I never knew the amount of voices that
Surrounded her when she despaired at the kitchen
Table. I thought I had known her inside out.
As she held me against her chest.
I could never feel the sound of war drums.
She stared at the details of the house she lived in.
Trying to escape, make the first step, in her mind.
Her moments of timed joy landed on the kitchen counter,
And like dirt and dust they were wiped away, absorbed
By a dead material. As if nothing mattered.
I could never see things from her perspective.
The way she repeated every single day and hoped
That it would suddenly change. She ascribed no
Power whatsoever to herself. She had been stripped
Of everything that she was. And she did her best.
I had the impression that things were okay, even though
They weren’t. He made sure of that. She had been a woman
Who had already survived the most substantial of wounds
And yet, in his arms, against his lips, his demanding sex, the
Feigned intimacy of his breath, she became a girl again.
His touch made her crumble, the old pattern of men
That she knew too well, unwelcome, uninvited, domineering.
She had never been taught the language of asserting herself.

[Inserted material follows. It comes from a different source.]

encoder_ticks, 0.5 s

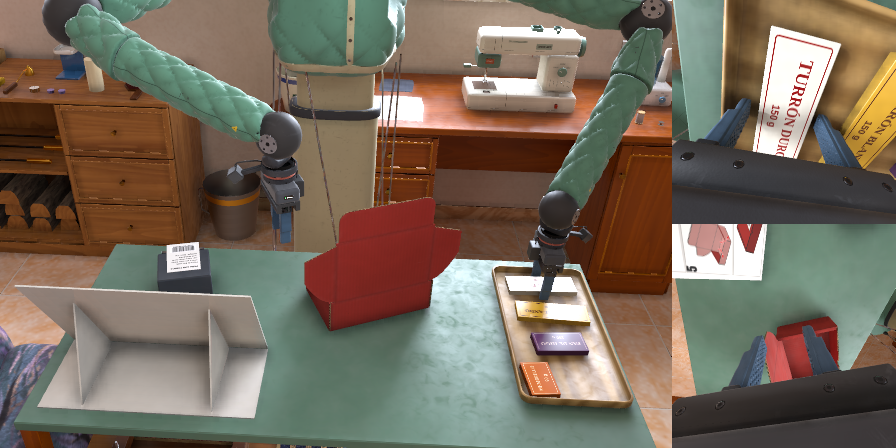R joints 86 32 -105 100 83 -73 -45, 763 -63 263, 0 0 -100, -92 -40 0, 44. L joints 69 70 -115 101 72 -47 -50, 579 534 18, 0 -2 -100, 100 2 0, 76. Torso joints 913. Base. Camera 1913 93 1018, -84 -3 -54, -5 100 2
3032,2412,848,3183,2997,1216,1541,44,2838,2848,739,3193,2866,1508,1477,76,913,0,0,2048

Every muscle and bone had been softened at someone else’s
Will, someone who profits from submissive bodies that got
Robbed of their sense of self and will.
Always framed by shut windows, the cold coffee reminiscent
Of a still life that never ends, the broken carousel of faded colours,
The fantasies she dove into to keep herself alive, in a different moment,
Never in the present, never reclaiming the power of that precise instant,
Looking at me, looking at him, her, him, her, thinking how am I going to do this?